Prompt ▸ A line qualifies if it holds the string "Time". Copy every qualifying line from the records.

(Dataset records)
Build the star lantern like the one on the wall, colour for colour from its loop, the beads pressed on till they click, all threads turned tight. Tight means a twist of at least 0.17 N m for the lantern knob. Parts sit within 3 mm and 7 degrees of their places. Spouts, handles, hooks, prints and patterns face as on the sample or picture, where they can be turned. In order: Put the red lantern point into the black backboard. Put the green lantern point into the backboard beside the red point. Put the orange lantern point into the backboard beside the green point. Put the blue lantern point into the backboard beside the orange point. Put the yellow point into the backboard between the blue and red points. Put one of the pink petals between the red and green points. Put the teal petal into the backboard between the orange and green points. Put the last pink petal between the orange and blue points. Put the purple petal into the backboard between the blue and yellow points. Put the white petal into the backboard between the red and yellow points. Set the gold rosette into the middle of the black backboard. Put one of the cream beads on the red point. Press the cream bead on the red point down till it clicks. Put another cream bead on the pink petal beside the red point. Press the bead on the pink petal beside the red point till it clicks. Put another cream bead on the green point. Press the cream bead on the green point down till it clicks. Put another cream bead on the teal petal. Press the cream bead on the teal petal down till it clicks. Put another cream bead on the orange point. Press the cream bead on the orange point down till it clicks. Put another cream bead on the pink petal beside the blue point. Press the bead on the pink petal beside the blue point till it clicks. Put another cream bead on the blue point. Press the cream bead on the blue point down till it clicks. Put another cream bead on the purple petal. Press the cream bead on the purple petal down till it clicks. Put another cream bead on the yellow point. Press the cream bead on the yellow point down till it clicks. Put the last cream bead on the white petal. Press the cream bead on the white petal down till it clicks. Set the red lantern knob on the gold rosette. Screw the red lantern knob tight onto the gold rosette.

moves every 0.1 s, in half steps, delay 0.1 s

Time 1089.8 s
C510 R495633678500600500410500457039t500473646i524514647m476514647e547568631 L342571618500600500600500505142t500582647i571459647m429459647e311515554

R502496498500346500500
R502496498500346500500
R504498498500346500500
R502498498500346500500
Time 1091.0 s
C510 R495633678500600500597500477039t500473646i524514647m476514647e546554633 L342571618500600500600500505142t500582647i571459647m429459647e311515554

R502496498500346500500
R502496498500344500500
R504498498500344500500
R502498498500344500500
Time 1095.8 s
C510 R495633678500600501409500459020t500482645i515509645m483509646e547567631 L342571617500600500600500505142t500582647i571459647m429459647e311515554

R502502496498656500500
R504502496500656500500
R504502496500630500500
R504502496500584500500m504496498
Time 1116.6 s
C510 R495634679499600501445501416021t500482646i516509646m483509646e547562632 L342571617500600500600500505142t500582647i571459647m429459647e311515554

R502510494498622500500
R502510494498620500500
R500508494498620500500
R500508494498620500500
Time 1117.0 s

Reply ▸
Time 1089.8 s
Time 1091.0 s
Time 1095.8 s
Time 1116.6 s
Time 1117.0 s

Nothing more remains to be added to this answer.